Doctors demand anti-abortion statement from Commissioner for Children

Pro-life doctors pile pressure on Commissioner for Children after comments on UN Committee for the Rights of the Child calls for decriminalisation of abortion

Children's Commissioner Pauline Miceli
Children's Commissioner Pauline Miceli

Doctors from the anti-abortion organisation Doctors For Life have called on the Commissioner for Children to declare her position against abortion.

The statement comes in the wake of a mounting campaign in favour of women’s reproductive rights and the pro-choice doctors’ group Doctors For Choice.

Doctors For Life demanded an “unambiguous” statement from Pauline Miceli to “fulfill her statutory role” by coming out against abortion.

“One of the Commissioner for Children’s chief functions, is to ‘promote special care and protection, including adequate legal protection, for children both before and after birth.’ However, recent media reports have raised concern by indicating that the Commissioner’s Office may be seen as wavering in its support of current Maltese legal protection,” Doctors For Life claimed.

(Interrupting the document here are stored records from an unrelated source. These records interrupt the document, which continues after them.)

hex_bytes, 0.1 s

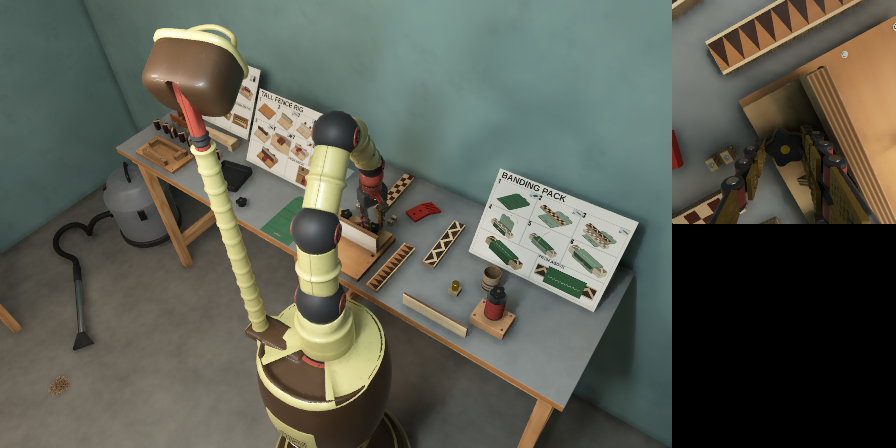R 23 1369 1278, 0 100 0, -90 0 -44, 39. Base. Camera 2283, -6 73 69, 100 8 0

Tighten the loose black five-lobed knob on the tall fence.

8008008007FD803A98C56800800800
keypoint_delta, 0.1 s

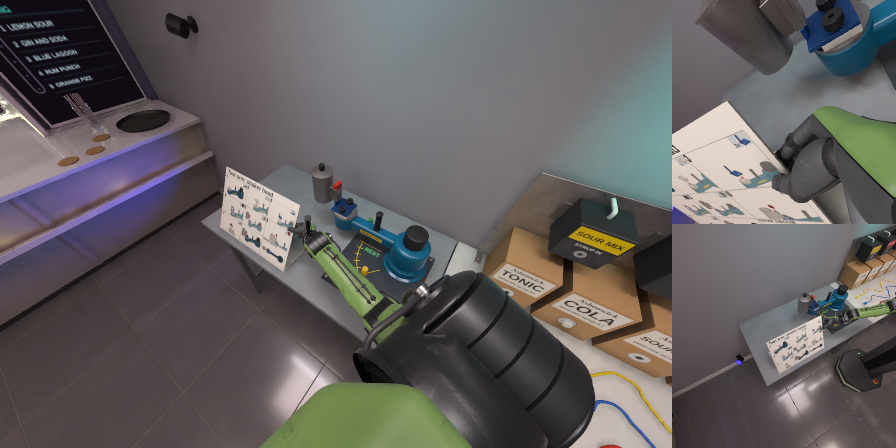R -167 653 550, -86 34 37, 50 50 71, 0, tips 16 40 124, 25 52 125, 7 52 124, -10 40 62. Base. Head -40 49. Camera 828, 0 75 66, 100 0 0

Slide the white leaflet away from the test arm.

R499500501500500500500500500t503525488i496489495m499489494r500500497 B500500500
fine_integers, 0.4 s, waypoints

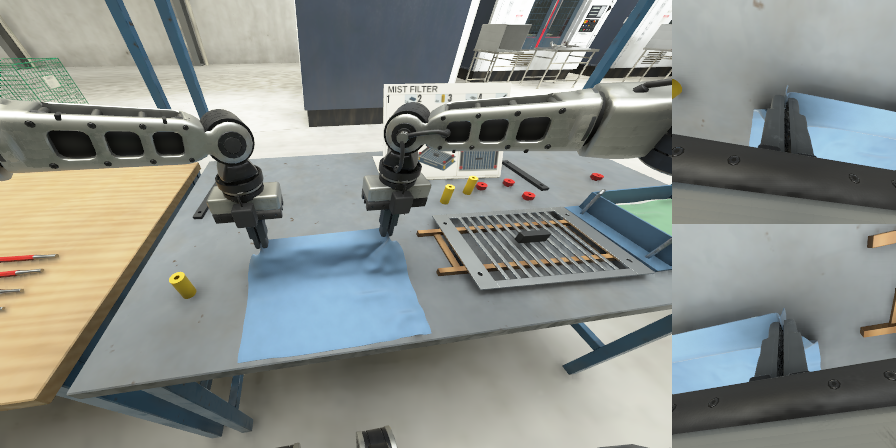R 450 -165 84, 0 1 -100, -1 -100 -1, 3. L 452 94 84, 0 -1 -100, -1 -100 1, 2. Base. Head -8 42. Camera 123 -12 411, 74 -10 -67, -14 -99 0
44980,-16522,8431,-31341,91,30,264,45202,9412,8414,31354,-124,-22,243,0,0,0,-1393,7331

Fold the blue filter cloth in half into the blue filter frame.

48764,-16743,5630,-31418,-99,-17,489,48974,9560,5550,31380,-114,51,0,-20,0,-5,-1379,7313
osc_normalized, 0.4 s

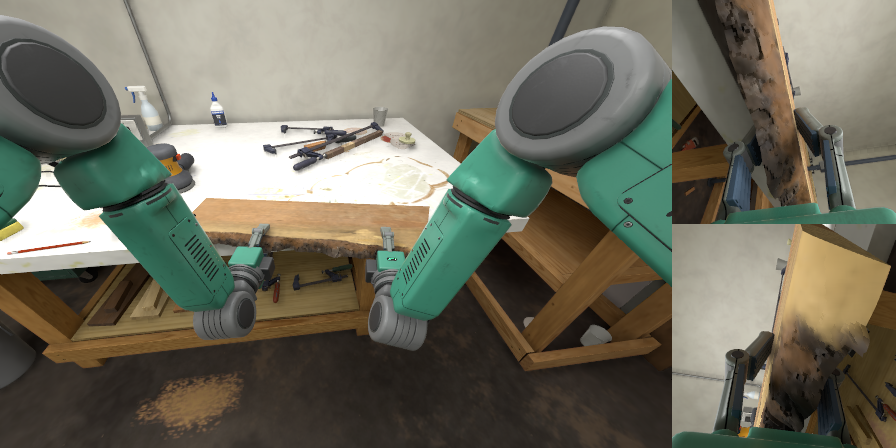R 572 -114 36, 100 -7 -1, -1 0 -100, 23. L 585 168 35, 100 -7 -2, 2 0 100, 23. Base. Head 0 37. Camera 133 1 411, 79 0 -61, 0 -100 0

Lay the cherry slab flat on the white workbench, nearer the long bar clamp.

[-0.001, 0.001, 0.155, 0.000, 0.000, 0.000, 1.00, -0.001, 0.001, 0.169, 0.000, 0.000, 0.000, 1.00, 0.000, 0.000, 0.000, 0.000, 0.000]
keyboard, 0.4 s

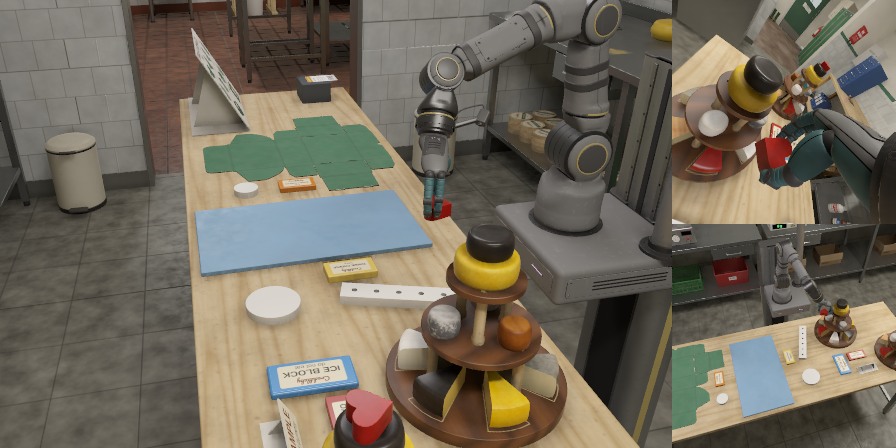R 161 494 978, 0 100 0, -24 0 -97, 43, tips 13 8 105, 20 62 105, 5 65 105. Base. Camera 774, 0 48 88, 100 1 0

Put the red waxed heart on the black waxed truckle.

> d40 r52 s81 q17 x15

Commissioner for Children Pauline Miceli recently noted the recommendations of the UN’s Committee on the Rights of the Child, which called for an end to the criminalisation of abortion “in all circumstances” and for a comprehensive sexual and reproductive health policy for adolescents to be implemented.

Miceli said that that such education, including contraception, should be further developed, strengthened, and be made mandatory in all schools. “Just as children are too young to marry, they are also too young to have children. When this happens, mostly in an unplanned way, children of either sex should be given all the support they need to face the challenges of child-bearing and child-rearing so that these do not stall their individual development.”

Doctors For Life, which says has 670 doctors including the President of the Republic, George Vella, agreed that education on contraception should be made mandatory in all schools.

But it said the Commissioner had to “fulfill its statutory role in defence of the preborn child”, adding that human life “begins at fertilisation, then the preborn child is indeed deserving of the full protection of the law.”